This is what happened with Marx and Feuerbach in the nineteenth century,
allowing the “absentee landlord” of eighteenth-century Deism to become simply
an absentee. The second can get so used
to various “gods” around the place that it ceases to care much about them. This is what happened with a good deal of
ancient paganism in Greece and Rome, until, as Pliny wryly remarks, the arrival
of Christianity stirred up pagans to a fresh devotion to their gods.[9]
The Jews believed in a
quite different “god.” This god, YHWH,
“the One Who Is,” the Sovereign One, was not simply the objectification of
forces and drives within the world, but was the maker of all that exists. Several biblical books, or parts thereof,
are devoted to exploring the difference between YHWH and the pagan idols:
Daniel, Isaiah 40-55, and a good many Psalms spring obviously to mind.
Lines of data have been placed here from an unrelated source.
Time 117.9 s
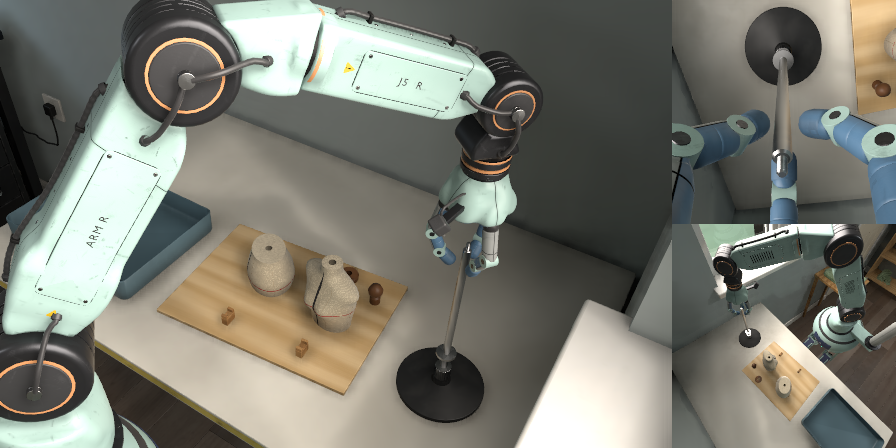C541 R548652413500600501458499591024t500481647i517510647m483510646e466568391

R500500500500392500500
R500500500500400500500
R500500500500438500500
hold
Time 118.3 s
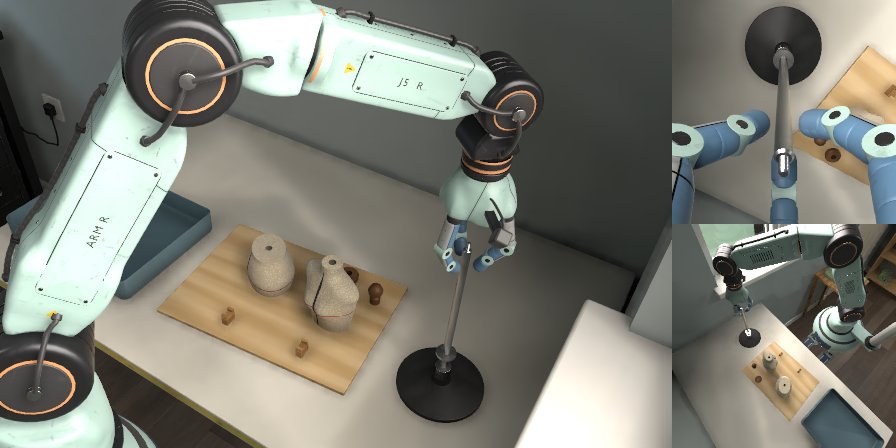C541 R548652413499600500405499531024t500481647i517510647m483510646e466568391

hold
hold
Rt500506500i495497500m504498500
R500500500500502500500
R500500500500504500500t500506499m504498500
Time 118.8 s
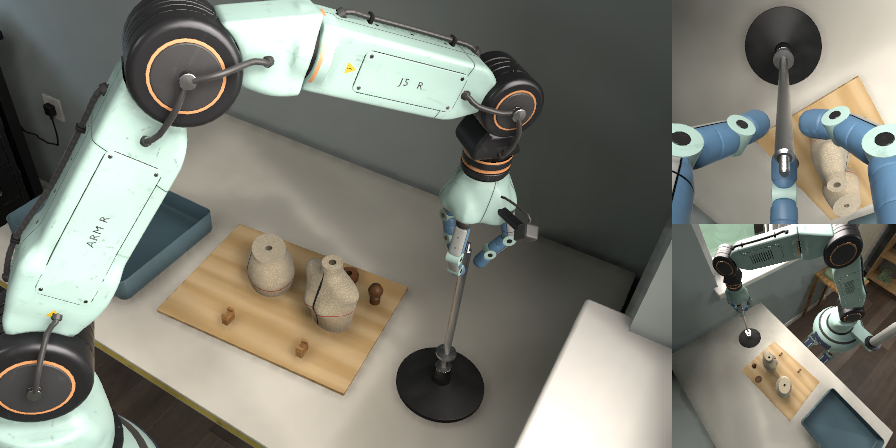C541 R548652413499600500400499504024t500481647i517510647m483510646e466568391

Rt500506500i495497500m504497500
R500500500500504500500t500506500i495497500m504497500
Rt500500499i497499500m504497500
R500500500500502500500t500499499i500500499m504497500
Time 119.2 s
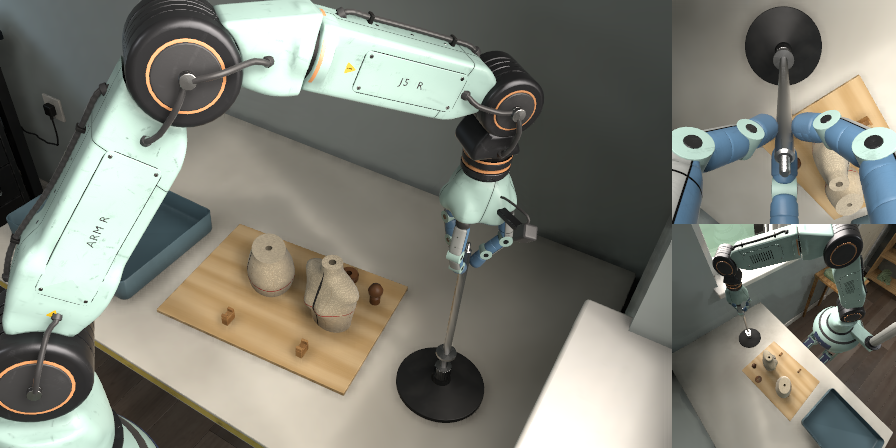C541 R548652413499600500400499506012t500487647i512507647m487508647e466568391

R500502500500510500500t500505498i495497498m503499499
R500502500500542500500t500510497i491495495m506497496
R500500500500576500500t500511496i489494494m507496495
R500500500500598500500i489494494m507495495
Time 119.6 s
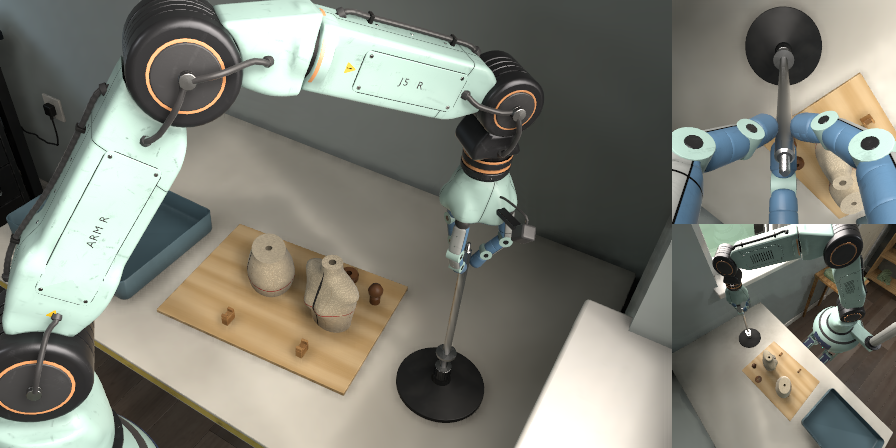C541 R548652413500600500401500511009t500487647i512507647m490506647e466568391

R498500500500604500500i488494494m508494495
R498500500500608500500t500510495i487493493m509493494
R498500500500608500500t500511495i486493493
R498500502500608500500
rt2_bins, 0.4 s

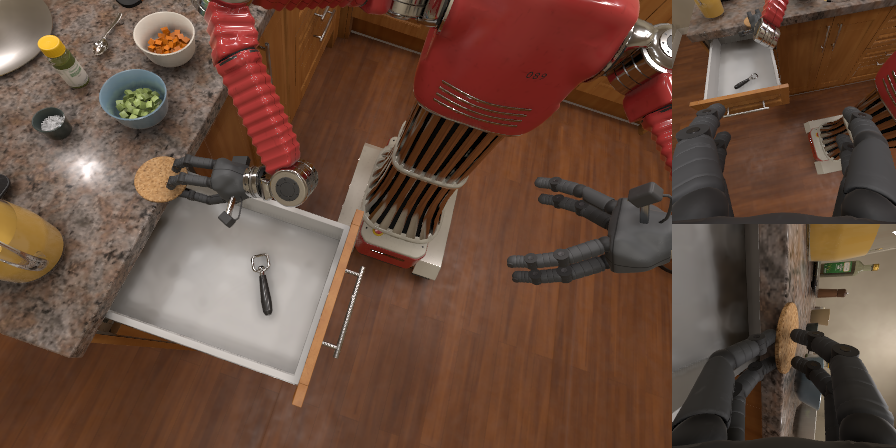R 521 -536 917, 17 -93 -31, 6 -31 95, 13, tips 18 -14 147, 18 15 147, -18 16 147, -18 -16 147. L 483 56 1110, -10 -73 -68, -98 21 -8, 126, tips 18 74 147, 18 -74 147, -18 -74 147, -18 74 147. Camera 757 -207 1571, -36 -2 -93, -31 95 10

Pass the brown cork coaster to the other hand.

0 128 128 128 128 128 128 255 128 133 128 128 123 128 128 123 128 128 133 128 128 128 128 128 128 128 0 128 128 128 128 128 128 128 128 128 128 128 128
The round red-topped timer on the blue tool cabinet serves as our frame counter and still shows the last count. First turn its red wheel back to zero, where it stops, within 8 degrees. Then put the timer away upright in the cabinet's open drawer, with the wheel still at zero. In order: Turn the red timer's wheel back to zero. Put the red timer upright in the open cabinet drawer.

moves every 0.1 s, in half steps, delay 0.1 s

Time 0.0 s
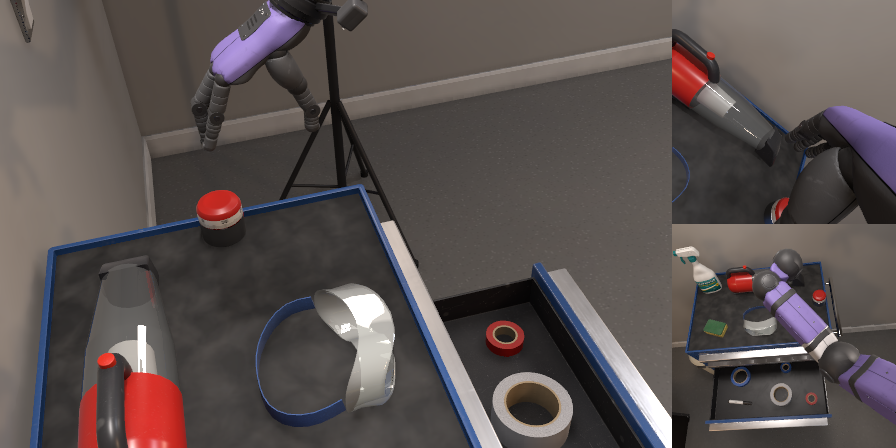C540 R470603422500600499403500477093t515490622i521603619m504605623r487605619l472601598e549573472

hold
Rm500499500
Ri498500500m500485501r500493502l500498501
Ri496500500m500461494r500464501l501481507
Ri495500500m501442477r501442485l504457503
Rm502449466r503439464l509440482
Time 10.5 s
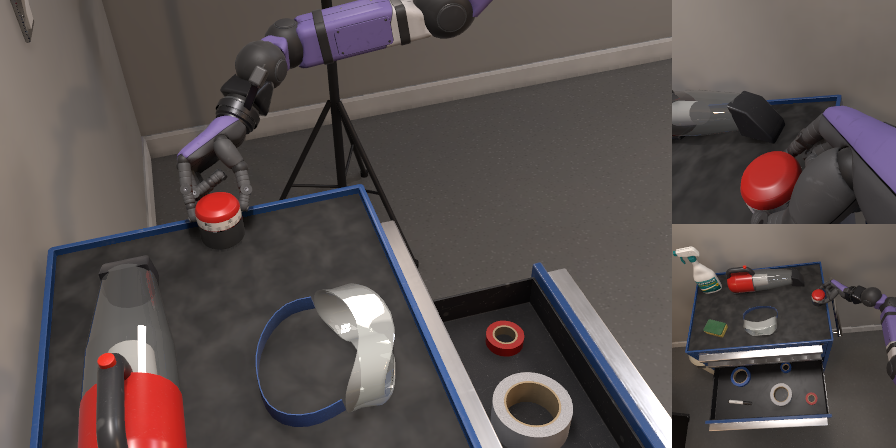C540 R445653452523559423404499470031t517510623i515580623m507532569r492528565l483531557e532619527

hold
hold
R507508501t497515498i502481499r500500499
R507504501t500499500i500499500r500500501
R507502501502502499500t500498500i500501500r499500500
The theme is summed up in the Jewish daily
prayer: “YHWH our God, YHWH is one!”[10]
Classic Jewish
monotheism, then, believed that (a) there was one God, who created heaven and
earth and who remained in close and dynamic relation with his creation; and
that (b) this God had called Israel to be his special people. This twin belief, tested to the limit and
beyond through Israel’s checkered career, was characteristically expressed
through a particular narrative: the chosen people were also the rescued people,
liberated from slavery in Egypt, marked out by the gift of Torah, established
in their land, exiled because of disobedience, but promised a glorious return
and final settlement. Jewish-style
monotheism meant living in this story and trusting in this one true God, the
God of creation and covenant, of Exodus and Return.
This God was utterly
different from the pantheist’s “one god.”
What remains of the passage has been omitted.